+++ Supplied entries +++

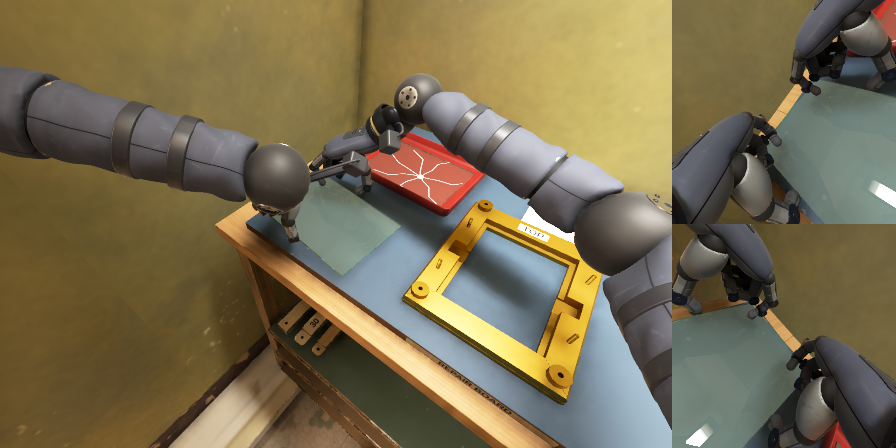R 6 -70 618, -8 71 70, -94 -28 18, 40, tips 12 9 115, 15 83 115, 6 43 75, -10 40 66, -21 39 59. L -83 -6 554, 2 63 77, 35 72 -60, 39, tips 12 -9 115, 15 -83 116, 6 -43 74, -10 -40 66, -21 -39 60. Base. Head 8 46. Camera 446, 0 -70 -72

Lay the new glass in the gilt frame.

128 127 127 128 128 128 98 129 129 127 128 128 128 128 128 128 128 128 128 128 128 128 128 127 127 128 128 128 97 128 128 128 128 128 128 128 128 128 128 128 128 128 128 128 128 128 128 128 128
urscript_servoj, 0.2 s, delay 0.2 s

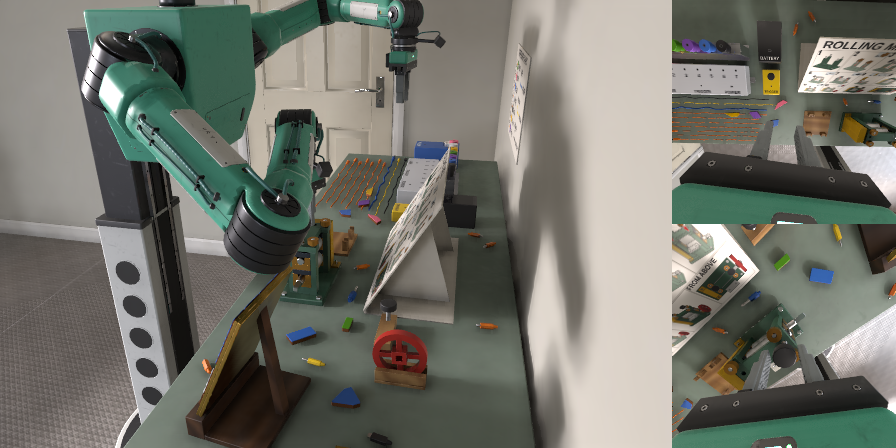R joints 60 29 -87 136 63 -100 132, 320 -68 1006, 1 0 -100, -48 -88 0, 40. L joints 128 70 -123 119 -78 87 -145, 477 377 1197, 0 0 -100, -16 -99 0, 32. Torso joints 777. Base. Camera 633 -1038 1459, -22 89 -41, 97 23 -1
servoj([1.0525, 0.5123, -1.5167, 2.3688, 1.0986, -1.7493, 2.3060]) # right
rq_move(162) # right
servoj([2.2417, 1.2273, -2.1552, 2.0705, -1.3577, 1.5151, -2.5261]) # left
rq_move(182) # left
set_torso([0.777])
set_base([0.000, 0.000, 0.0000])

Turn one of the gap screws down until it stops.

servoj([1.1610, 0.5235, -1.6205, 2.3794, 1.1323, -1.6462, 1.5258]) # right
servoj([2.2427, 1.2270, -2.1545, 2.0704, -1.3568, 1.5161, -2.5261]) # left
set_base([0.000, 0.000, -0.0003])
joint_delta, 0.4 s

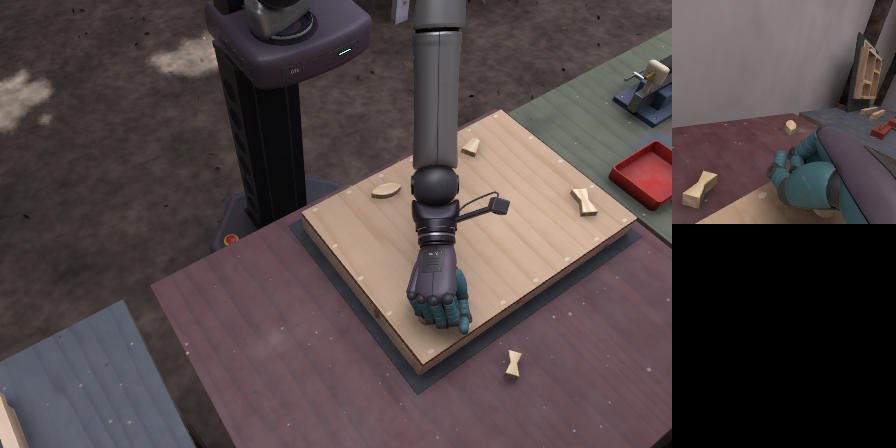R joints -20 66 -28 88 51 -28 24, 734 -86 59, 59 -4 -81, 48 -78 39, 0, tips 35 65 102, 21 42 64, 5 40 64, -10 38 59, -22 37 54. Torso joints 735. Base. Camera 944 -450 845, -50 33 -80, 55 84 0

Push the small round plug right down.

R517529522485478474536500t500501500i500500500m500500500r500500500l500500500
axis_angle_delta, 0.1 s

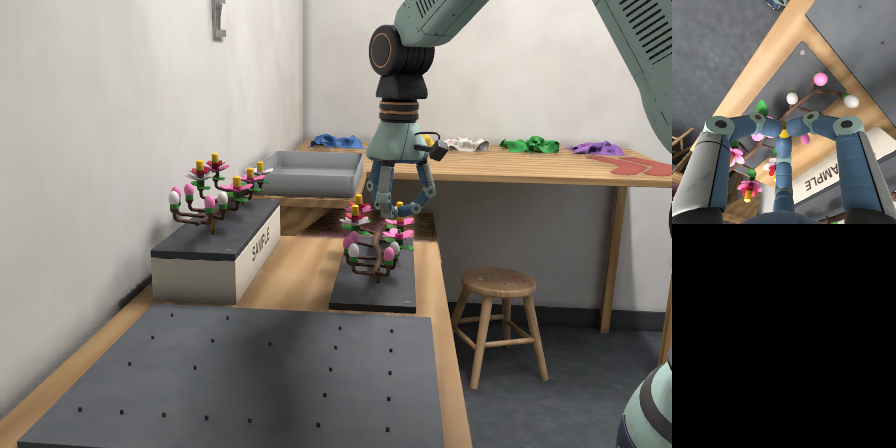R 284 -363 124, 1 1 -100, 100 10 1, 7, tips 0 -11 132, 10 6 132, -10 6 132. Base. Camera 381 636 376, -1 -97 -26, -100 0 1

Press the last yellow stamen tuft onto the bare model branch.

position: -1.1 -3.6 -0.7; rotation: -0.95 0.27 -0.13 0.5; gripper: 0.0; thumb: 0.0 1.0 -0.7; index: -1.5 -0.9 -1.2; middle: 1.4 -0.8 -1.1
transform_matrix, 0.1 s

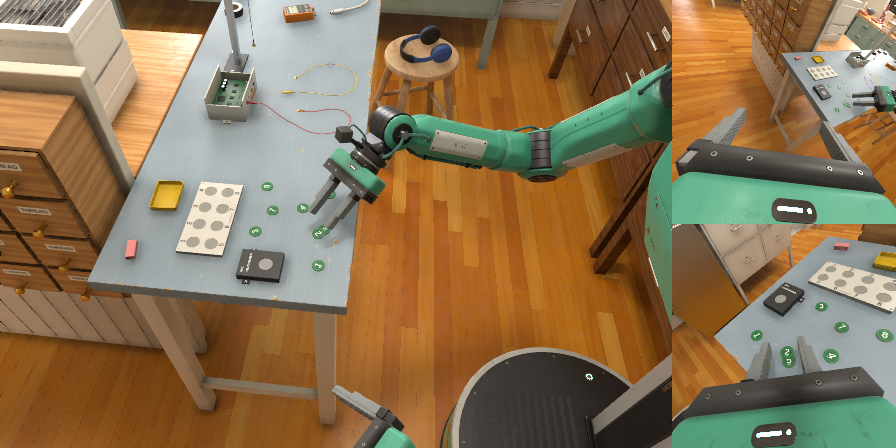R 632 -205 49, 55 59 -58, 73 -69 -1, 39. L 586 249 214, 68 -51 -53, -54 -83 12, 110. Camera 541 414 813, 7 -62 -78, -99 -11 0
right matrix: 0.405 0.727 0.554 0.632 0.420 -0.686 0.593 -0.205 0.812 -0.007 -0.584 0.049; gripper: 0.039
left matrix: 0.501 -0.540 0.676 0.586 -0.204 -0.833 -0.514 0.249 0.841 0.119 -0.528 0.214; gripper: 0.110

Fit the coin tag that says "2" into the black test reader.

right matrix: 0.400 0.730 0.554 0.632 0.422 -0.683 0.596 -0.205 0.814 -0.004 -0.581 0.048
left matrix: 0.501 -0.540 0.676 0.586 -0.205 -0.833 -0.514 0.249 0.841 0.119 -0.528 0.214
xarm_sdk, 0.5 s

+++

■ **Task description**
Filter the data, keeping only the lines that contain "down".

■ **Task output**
Turn one of the gap screws down until it stops.
Push the small round plug right down.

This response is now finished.